3.7 Exercises

For the following series, find an appropriate Box-Cox transformation in order to stabilize the variance.
- usnetelec
- usgdp
- mcopper
- enplanements
Why is a Box-Cox transformation unhelpful for the cangas data?
What Box-Cox transformation would you select for your retail data (from Exercise 3 in Section 2.10)?
Calculate the residuals from a seasonal naïve forecast applied to the quarterly Australian beer production data from 1992. The following code will help.
```
beer <- window(ausbeer, start=1992)
fc <- snaive(beer)
autoplot(fc)
res <- residuals(fc)
autoplot(res)
```
Test if the residuals are white noise and normally distributed.
```
checkresiduals(fc)
```
What do you conclude?
Repeat the exercise for the WWWusage and bricksq data. Use whichever of naive or snaive is more appropriate in each case.

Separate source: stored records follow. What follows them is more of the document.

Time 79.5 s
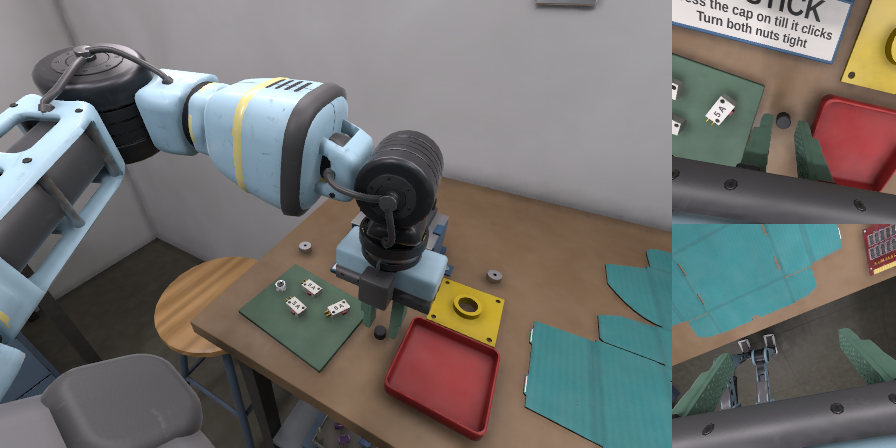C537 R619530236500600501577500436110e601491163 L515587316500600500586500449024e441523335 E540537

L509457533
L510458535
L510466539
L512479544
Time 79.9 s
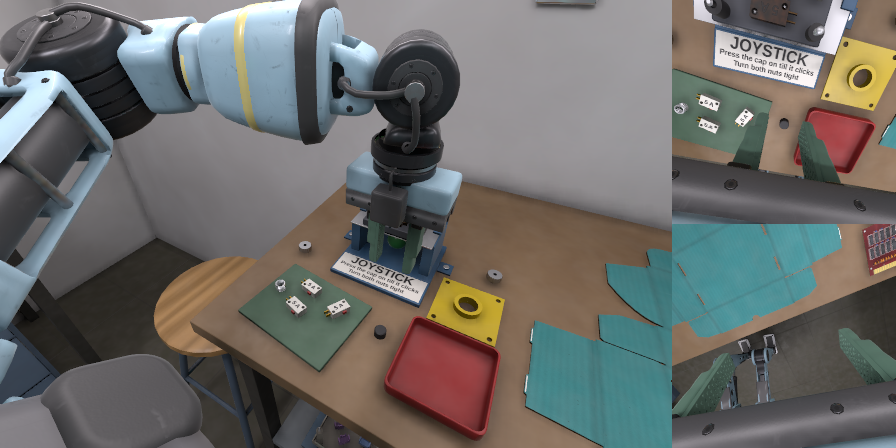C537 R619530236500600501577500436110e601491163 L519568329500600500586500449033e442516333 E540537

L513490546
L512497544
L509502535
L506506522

Are the following statements true or false? Explain your answer.
1. Good forecast methods should have normally distributed residuals.

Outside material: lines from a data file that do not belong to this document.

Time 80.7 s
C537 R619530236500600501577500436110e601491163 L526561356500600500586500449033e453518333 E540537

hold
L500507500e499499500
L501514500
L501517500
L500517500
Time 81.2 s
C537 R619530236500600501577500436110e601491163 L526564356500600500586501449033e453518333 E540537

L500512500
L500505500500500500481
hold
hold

2. A model with small residuals will give good forecasts.
3. The best measure of forecast accuracy is MAPE.
4. If your model doesn’t forecast well, you should make it more complicated.

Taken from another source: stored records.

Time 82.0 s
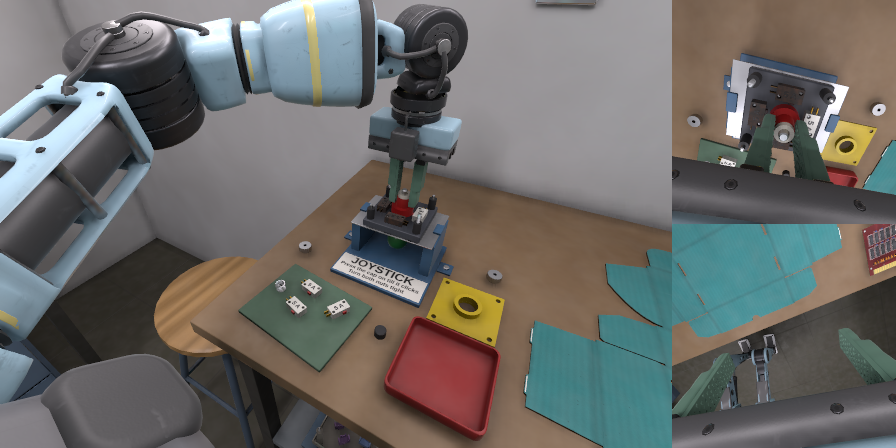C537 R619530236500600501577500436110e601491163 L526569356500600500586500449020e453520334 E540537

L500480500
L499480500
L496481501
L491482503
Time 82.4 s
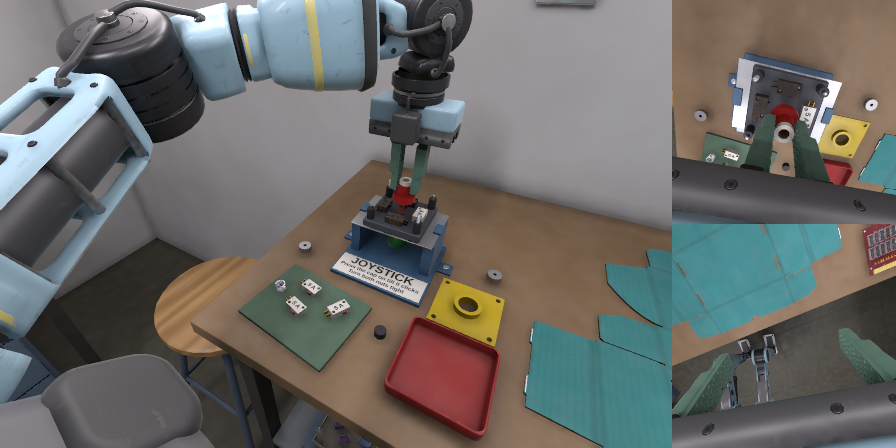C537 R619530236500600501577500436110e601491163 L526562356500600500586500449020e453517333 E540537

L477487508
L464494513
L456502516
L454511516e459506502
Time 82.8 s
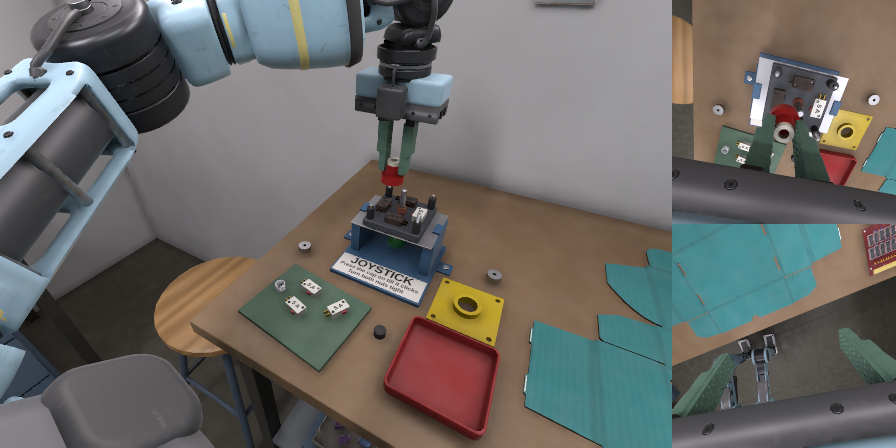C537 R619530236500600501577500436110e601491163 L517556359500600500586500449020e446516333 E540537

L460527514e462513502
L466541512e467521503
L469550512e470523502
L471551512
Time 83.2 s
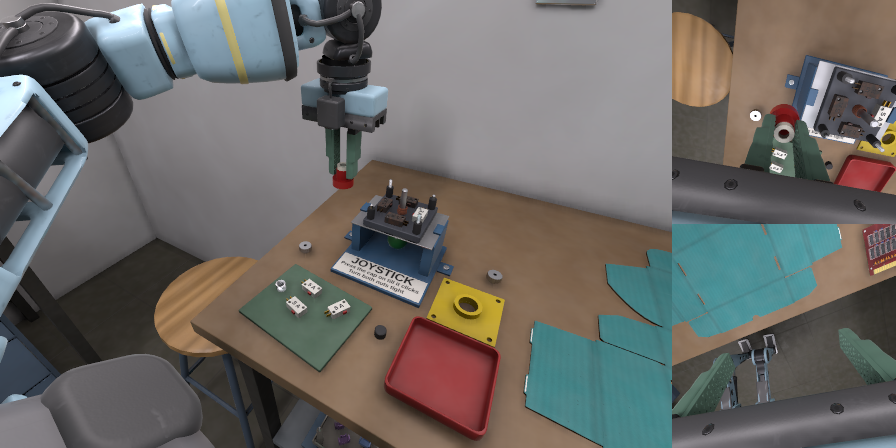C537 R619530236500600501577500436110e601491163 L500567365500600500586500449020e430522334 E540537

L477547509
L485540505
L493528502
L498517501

5. Always choose the model with the best forecast accuracy as measured on the test set.
For your retail time series (from Exercise 3 in Section 2.10):
1. Split the data into two parts using
```
x1 <- window(myts, end=c(2010,12))
x2 <- window(myts, start=2011)
```
2. Check that your data have been split appropriately by producing the following plot.
```
autoplot(cbind(x1,x2))
```
3. Calculate forecasts using snaive applied to x1.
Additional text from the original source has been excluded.